Panel E : Responsabilité sociale : quelle coopération entre sciences et société ?

Notes sur les interventions des plénières

Vinod Raina, All Indian People Science Network, Inde, Modérateur du panel

Nous avons besoin de créer des alliances, des relations entre mouvements sociaux et chercheurs, et ceci ne peut pas se faire uniquement sur une approche en termes de risques. Il faut différencier les relations entre société et sciences et société et technologie. Pensons d’abord les manières de produire du savoir, plutôt que des outils.

André Jeaglé, Fédération mondiale des Travailleurs scientifiques, France

Je suis cartographe, je me place du point de vue de la Fédération mondiale des Travailleurs scientifiques.

Cela ne sert à rien de vouloir engager ce dialogue, si la société ne s’intéresse pas aux conditions dans lesquelles les chercheurs exercent leur travail, conditions politiques et scientifiques. On parle de nouvelle alliance, mais alliance avec qui, pour qui ?

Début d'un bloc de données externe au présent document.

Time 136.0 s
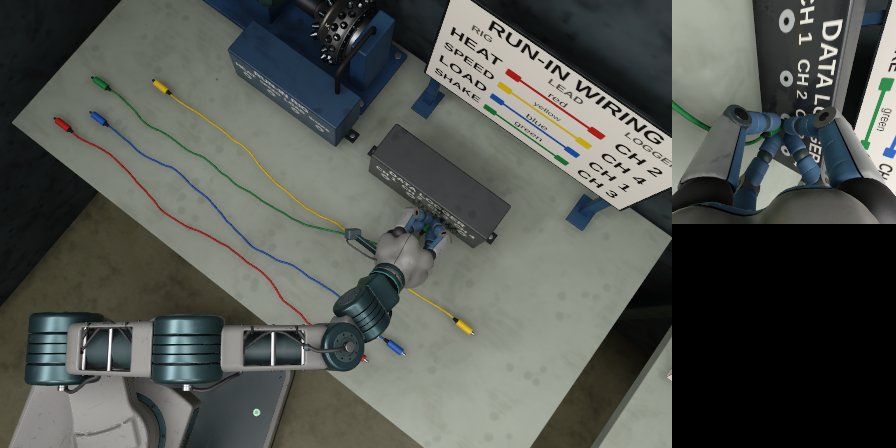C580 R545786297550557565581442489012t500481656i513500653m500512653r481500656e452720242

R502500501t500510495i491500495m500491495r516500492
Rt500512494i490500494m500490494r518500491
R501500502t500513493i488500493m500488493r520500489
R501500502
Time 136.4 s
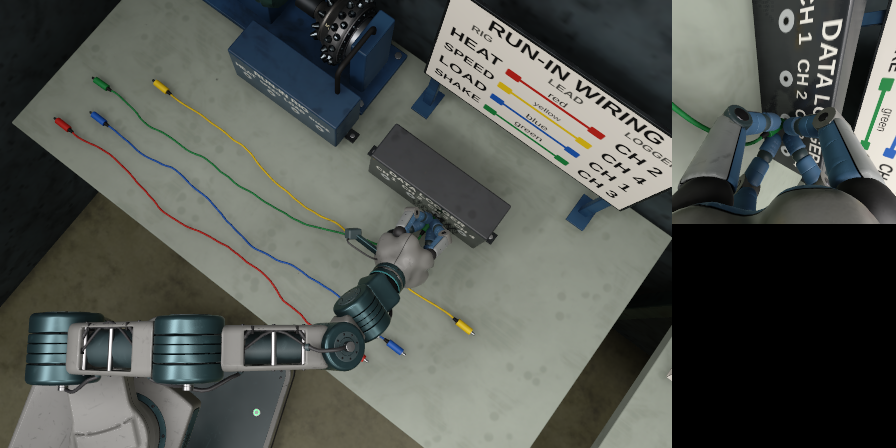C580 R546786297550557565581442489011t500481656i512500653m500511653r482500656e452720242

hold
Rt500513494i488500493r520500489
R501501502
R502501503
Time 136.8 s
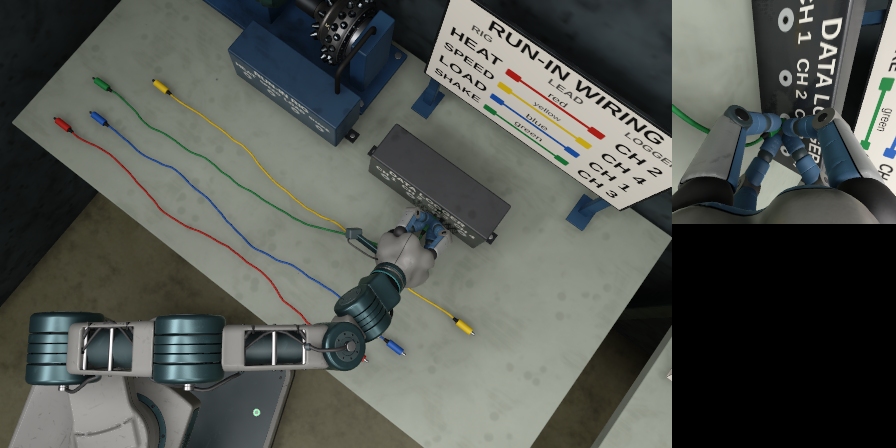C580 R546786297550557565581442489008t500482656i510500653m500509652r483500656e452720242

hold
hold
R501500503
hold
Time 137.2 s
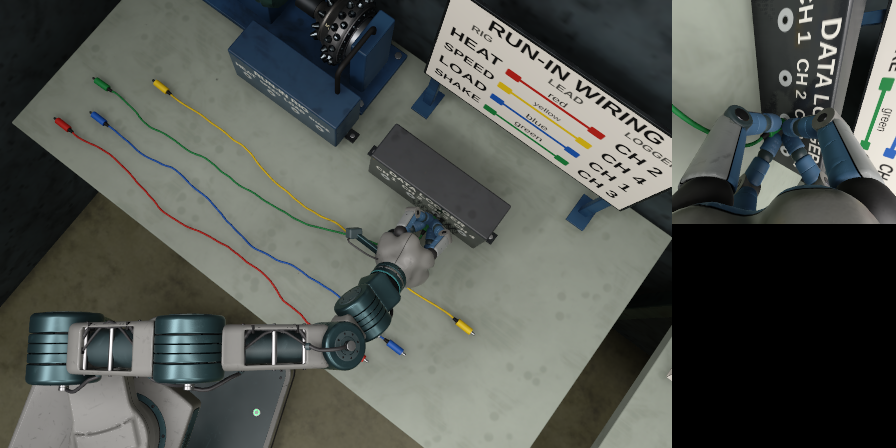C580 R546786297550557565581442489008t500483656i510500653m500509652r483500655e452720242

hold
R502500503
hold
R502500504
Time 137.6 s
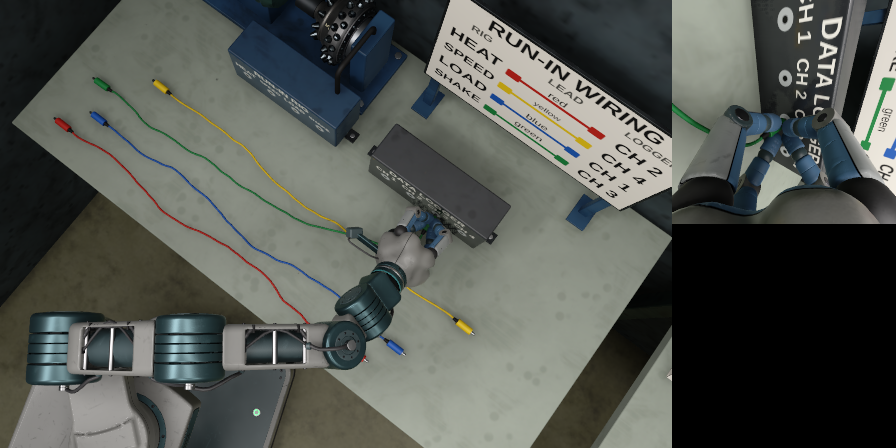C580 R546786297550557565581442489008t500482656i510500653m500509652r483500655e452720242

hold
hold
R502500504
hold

J’attends de ce Forum une volonté d’écoute réciproque. Que veut on entendre par responsabilité ? La responsabilité des travailleurs scientifiques peut s’entendre de diverses manières. Nous devons nous garder de démontrer a posteriori des postulats posés à l’origine.

Nous avons des objectifs ambitieux : amener des chercheurs qui ne se reconnaissent pas dans l’alter mondialisme à s’engager dans nos débats. Notre fédération essaye d’amener les syndicats à s’engager, ce qui n’est pas facile car ils n’ont pas forcément les mêmes visions sur le rôle de la science.

La science sans se substituer au politique devrait essayer de résoudre des problèmes comme la pauvreté, la pollution... Ce qui conduit à une impasse. Ne pas confondre ce qui relève de l’ordre scientifique et politique.

Autre question, celle du contrôle social de la science : de nombreux directeurs le subissent en étant sans cesse à la recherche de nouveaux contrats.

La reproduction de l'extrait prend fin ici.